Alan Gross Sues US Gov. over His Imprisonment in Cuba

Alan Gross

HAVANA TIMES — A lawsuit was filed in Washington yesterday on behalf of US “contractor” Alan Gross, who is imprisoned in Cuba, reported DPA news.

Gross is accusing both the US government and the company that hired him for not having protected him or properly advised him about his duties in work that led to him receiving a 15-year prison sentence on the island.

The lawsuit demands the company that hired him, Development Alternatives Inc. (DAI), be held responsible, as well as the US government itself, “for its role in the arrest and imprisonment of Gross, including the unfortunate failure to advise, train and protect him” according to a statement from the law firm that filed the complaint at a Washington federal court.

“The destruction of this family is the direct result of a project that was approved, supervised and managed by DAI and our government and that was flawed from the start. This was done with complete disregard for the safety and welfare of Gross,” asserts the lawyer in charge of the suit Gilbert Scott.

“The tragedy faced by the family Gross is terrible. What doesn’t fit is that this is something that should never have happened,” he said.

According to the lawsuit, filed on behalf of Alan Gross and his wife Judy, both the company that hired him as well as the US government, under whose USAID contract the company acted, “failed when it came to properly inform Mr. Gross — both before and after he began traveling to Cuba — of the risks facing him due to his participation in the project.” The legal document defined that action as a “US government project aimed at increasing access to the Internet among the Jewish community in Cuba.”

The defendants “also failed when it came to taking appropriate measures to protect Mr. Gross.” Among those failures are listed the “lack of education and training necessary to minimize risk or harm, the failure to remove him from Cuba and/or prevent him from returning (to the island), as well as not delaying the project until risks had been reduced.”

The case of Alan Gross, 63, is currently one of the thorniest that hamper improvement in the difficult relationship between Washington and Havana.

Agent Gross was arrested in December 2009 while trying to enter Cuba with illegal advanced telecommunications equipment that is normally available only to the CIA and the US Defense Department.

In 2011, a Cuban court sentenced Gross to 15 years in prison on charges of “violating the independence and security of the state.”

The US claims that the equipment was intended for the Jewish community on the island to give them access to the Internet. Cuba accuses him of trying to use these to support outlawed Cuban opposition groups.

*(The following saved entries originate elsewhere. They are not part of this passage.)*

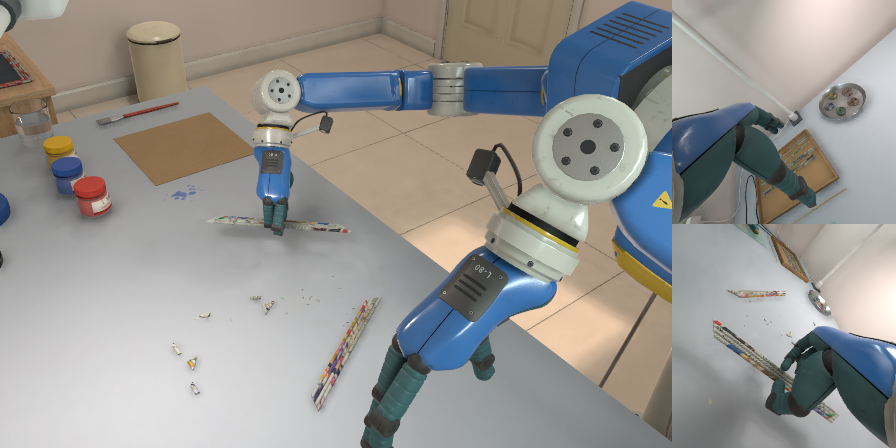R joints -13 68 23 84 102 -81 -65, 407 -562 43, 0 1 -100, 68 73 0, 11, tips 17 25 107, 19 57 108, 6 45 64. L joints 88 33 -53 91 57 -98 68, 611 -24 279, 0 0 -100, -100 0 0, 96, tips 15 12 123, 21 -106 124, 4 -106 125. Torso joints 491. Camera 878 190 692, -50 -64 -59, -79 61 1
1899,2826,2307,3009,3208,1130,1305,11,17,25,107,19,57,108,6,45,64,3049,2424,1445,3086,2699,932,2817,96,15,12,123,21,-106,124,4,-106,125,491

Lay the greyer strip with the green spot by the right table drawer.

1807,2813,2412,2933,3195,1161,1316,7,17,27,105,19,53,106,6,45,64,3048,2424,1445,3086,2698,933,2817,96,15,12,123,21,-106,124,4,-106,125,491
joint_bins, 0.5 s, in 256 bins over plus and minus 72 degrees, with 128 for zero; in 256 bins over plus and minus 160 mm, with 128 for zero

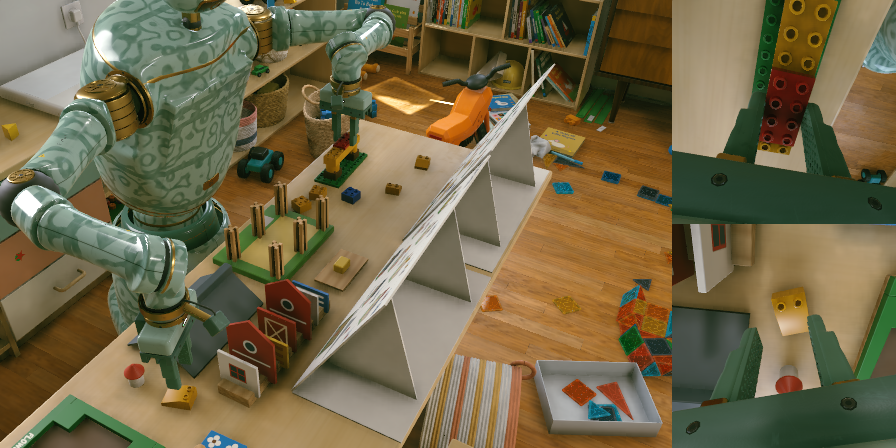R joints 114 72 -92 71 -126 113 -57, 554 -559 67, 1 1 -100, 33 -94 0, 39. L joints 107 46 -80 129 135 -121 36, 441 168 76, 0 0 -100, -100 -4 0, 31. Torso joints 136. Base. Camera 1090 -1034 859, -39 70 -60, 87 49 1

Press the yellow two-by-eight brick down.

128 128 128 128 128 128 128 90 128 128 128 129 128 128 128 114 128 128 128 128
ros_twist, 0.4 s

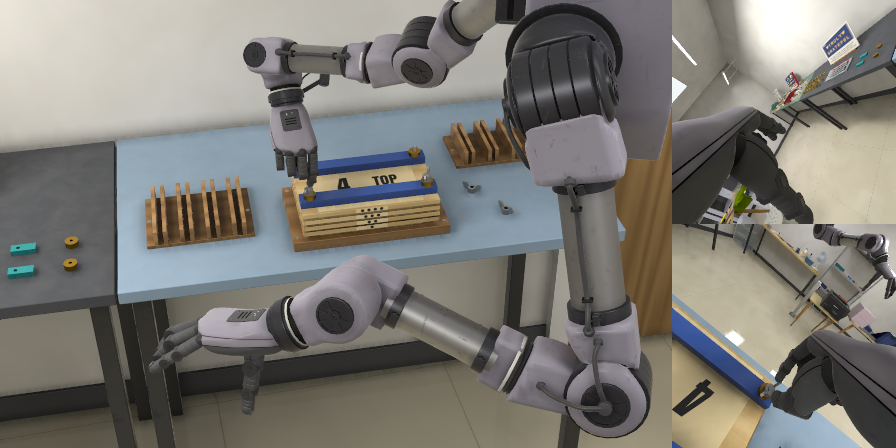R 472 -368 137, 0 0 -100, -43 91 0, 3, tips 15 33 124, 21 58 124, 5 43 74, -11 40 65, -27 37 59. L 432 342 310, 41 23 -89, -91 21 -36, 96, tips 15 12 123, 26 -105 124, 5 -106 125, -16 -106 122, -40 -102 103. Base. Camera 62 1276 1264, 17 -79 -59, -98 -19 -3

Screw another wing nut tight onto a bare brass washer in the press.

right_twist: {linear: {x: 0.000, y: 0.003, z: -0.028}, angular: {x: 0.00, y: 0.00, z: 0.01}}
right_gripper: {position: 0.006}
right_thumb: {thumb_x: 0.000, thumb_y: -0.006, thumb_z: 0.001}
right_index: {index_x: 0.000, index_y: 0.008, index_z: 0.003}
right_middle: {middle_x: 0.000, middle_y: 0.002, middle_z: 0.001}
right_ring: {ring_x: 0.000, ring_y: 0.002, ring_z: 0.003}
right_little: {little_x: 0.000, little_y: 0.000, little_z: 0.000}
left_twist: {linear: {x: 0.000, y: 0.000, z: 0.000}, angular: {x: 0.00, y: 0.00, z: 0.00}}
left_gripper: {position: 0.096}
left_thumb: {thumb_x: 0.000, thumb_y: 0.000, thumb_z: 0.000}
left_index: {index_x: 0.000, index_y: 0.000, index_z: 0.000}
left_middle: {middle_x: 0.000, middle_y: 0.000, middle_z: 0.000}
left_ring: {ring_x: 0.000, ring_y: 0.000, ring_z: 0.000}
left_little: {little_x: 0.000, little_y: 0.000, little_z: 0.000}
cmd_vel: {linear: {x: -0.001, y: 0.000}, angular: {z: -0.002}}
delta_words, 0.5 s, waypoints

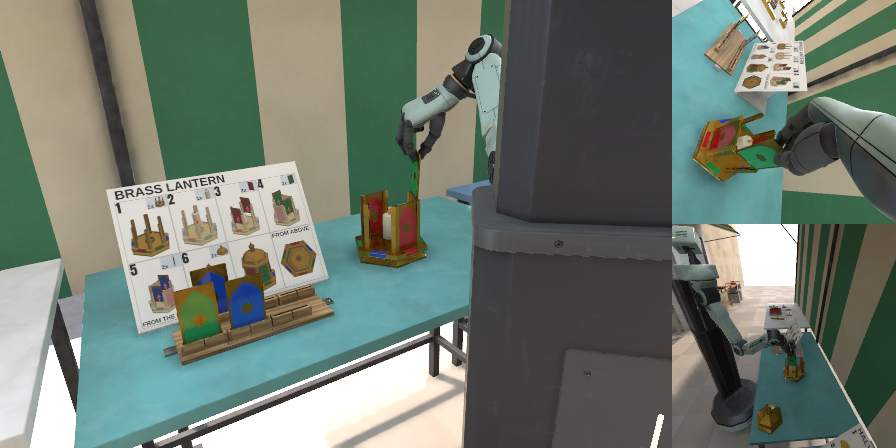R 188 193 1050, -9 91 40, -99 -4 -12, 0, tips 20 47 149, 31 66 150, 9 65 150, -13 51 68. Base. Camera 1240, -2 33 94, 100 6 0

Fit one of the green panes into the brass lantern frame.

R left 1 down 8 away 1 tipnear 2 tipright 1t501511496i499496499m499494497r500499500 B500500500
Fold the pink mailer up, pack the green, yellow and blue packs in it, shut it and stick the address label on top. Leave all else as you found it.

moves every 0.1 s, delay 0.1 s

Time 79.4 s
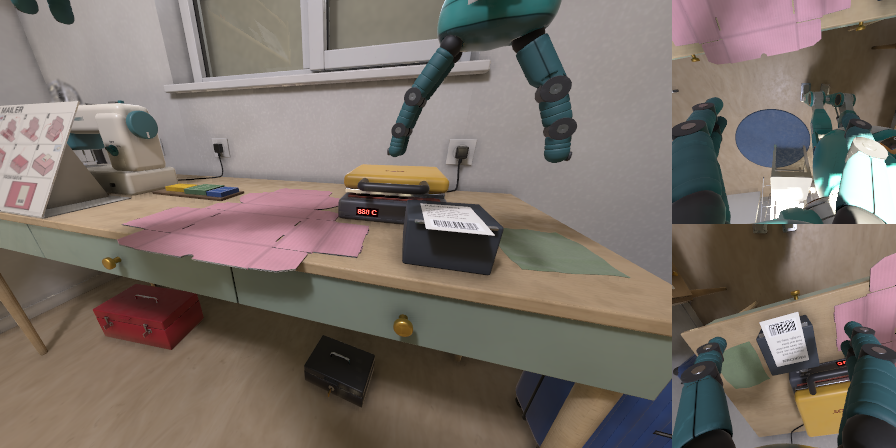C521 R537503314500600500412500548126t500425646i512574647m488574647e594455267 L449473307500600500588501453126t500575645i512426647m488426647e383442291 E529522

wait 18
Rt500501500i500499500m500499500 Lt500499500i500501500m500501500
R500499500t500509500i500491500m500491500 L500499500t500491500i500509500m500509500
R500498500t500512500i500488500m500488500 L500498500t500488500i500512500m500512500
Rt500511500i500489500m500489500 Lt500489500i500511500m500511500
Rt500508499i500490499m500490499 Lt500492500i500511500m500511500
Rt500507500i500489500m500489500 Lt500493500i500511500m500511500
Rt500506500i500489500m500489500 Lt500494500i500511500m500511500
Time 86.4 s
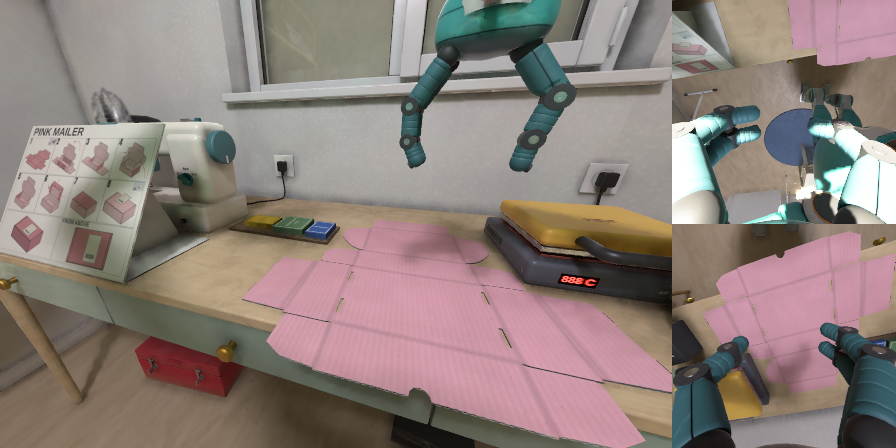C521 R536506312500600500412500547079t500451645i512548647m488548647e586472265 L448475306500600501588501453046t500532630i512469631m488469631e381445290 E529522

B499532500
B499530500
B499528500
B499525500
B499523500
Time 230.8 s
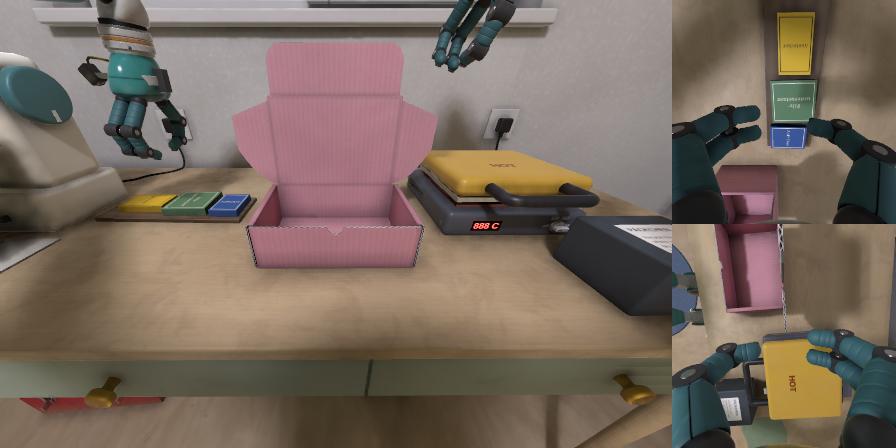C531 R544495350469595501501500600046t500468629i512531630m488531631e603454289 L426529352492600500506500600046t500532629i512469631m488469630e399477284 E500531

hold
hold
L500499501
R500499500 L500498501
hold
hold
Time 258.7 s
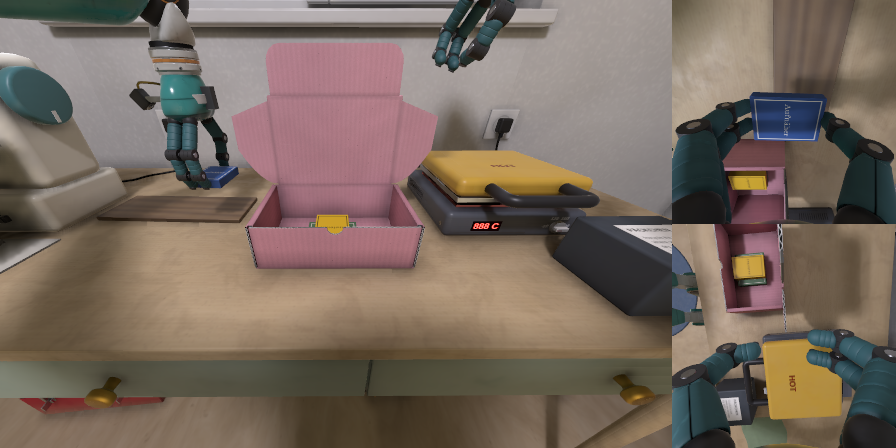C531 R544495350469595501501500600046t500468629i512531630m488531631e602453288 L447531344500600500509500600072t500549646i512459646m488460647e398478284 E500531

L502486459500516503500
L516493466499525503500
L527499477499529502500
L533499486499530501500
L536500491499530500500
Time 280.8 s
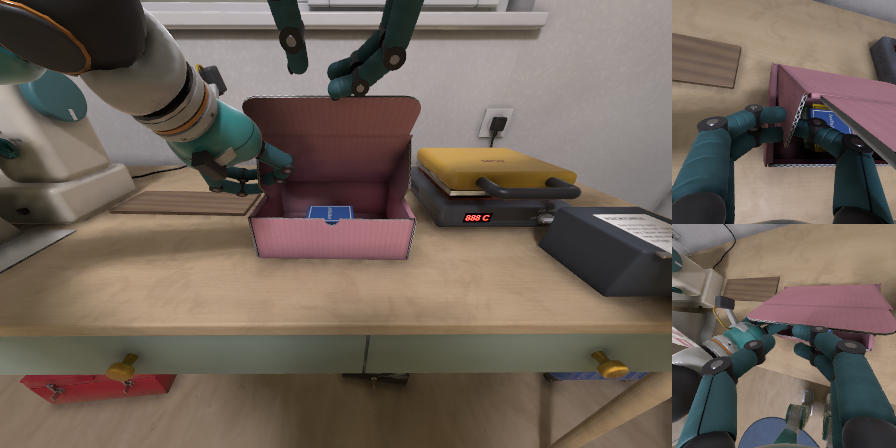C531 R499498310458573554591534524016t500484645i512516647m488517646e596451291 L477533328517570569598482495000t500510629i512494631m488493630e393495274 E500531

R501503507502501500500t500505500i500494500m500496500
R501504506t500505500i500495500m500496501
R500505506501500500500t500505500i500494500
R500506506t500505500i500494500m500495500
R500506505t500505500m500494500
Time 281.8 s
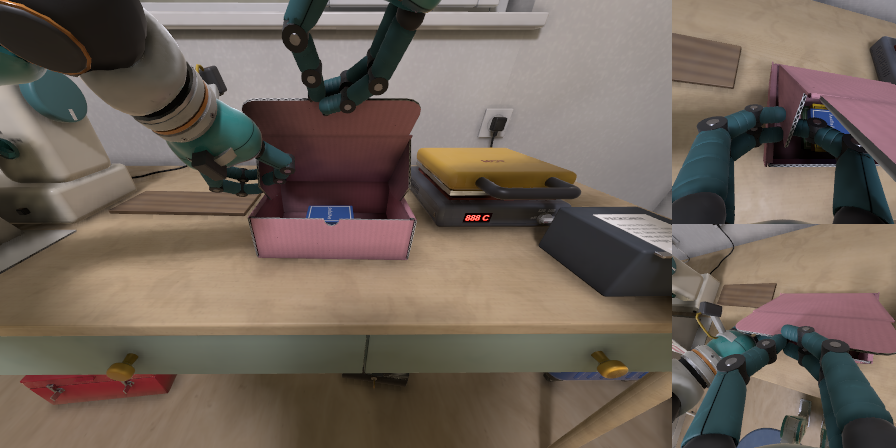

The Obama administration has repeatedly called for his immediate release, if only on “humanitarian” grounds, citing the serious deterioration of Gross’s health as claimed by his family. US officials also point to the advanced cancer suffered by both Gross’s mother and daughter.

“The decision of putting ideology and security benefits ahead of the interests of this US citizen — someone who has major health problems and is in a dangerous and increasingly desperate situation — has left an American family devastated,” decried his lawyer.

So far, the US government has not responed to Gross’s lawsuit.

The possibility of a prisoner swap has been indirectly mentioned on several occasions by Cuban authorities interested in obtaining the release of the Cuban Five, in US prisons since 1998 on espionage charges. The US State Dept. has thus far ruled out any exchange.